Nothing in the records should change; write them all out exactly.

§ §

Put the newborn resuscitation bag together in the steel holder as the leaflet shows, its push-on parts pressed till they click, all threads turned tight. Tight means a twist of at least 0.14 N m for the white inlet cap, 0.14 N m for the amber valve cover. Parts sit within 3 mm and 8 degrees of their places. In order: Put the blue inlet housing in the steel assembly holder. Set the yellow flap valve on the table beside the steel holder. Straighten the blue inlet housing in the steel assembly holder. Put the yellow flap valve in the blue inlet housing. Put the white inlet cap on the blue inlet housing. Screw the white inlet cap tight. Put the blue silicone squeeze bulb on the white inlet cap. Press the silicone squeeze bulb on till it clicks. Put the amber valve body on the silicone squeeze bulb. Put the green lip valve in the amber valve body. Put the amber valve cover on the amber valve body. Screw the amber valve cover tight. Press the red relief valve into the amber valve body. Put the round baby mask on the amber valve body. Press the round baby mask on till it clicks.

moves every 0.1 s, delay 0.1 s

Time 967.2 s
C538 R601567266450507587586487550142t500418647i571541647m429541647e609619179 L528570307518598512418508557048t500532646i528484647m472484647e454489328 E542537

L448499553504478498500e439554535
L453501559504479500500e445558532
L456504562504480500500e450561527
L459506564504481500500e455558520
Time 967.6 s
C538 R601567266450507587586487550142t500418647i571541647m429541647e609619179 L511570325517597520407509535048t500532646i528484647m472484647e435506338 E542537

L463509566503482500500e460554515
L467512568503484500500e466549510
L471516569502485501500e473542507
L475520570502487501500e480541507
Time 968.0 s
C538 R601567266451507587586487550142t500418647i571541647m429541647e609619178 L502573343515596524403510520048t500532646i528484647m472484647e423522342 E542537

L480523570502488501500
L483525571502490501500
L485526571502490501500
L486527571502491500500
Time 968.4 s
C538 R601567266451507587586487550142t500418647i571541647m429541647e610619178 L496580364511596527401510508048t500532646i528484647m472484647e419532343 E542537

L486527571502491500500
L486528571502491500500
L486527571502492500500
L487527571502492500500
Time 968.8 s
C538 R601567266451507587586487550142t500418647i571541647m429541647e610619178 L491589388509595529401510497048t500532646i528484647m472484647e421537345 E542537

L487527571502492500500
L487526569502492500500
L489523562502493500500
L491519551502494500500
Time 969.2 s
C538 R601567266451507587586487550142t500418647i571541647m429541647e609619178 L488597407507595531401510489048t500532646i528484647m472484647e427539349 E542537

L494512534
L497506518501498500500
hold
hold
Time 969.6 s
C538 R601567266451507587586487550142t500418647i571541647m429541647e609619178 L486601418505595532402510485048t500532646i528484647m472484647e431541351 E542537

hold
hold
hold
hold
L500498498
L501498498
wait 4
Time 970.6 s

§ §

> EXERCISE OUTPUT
Put the newborn resuscitation bag together in the steel holder as the leaflet shows, its push-on parts pressed till they click, all threads turned tight. Tight means a twist of at least 0.14 N m for the white inlet cap, 0.14 N m for the amber valve cover. Parts sit within 3 mm and 8 degrees of their places. In order: Put the blue inlet housing in the steel assembly holder. Set the yellow flap valve on the table beside the steel holder. Straighten the blue inlet housing in the steel assembly holder. Put the yellow flap valve in the blue inlet housing. Put the white inlet cap on the blue inlet housing. Screw the white inlet cap tight. Put the blue silicone squeeze bulb on the white inlet cap. Press the silicone squeeze bulb on till it clicks. Put the amber valve body on the silicone squeeze bulb. Put the green lip valve in the amber valve body. Put the amber valve cover on the amber valve body. Screw the amber valve cover tight. Press the red relief valve into the amber valve body. Put the round baby mask on the amber valve body. Press the round baby mask on till it clicks.

moves every 0.1 s, delay 0.1 s

Time 967.2 s
C538 R601567266450507587586487550142t500418647i571541647m429541647e609619179 L528570307518598512418508557048t500532646i528484647m472484647e454489328 E542537

L448499553504478498500e439554535
L453501559504479500500e445558532
L456504562504480500500e450561527
L459506564504481500500e455558520
Time 967.6 s
C538 R601567266450507587586487550142t500418647i571541647m429541647e609619179 L511570325517597520407509535048t500532646i528484647m472484647e435506338 E542537

L463509566503482500500e460554515
L467512568503484500500e466549510
L471516569502485501500e473542507
L475520570502487501500e480541507
Time 968.0 s
C538 R601567266451507587586487550142t500418647i571541647m429541647e609619178 L502573343515596524403510520048t500532646i528484647m472484647e423522342 E542537

L480523570502488501500
L483525571502490501500
L485526571502490501500
L486527571502491500500
Time 968.4 s
C538 R601567266451507587586487550142t500418647i571541647m429541647e610619178 L496580364511596527401510508048t500532646i528484647m472484647e419532343 E542537

L486527571502491500500
L486528571502491500500
L486527571502492500500
L487527571502492500500
Time 968.8 s
C538 R601567266451507587586487550142t500418647i571541647m429541647e610619178 L491589388509595529401510497048t500532646i528484647m472484647e421537345 E542537

L487527571502492500500
L487526569502492500500
L489523562502493500500
L491519551502494500500
Time 969.2 s
C538 R601567266451507587586487550142t500418647i571541647m429541647e609619178 L488597407507595531401510489048t500532646i528484647m472484647e427539349 E542537

L494512534
L497506518501498500500
hold
hold
Time 969.6 s
C538 R601567266451507587586487550142t500418647i571541647m429541647e609619178 L486601418505595532402510485048t500532646i528484647m472484647e431541351 E542537

hold
hold
hold
hold
L500498498
L501498498
wait 4
Time 970.6 s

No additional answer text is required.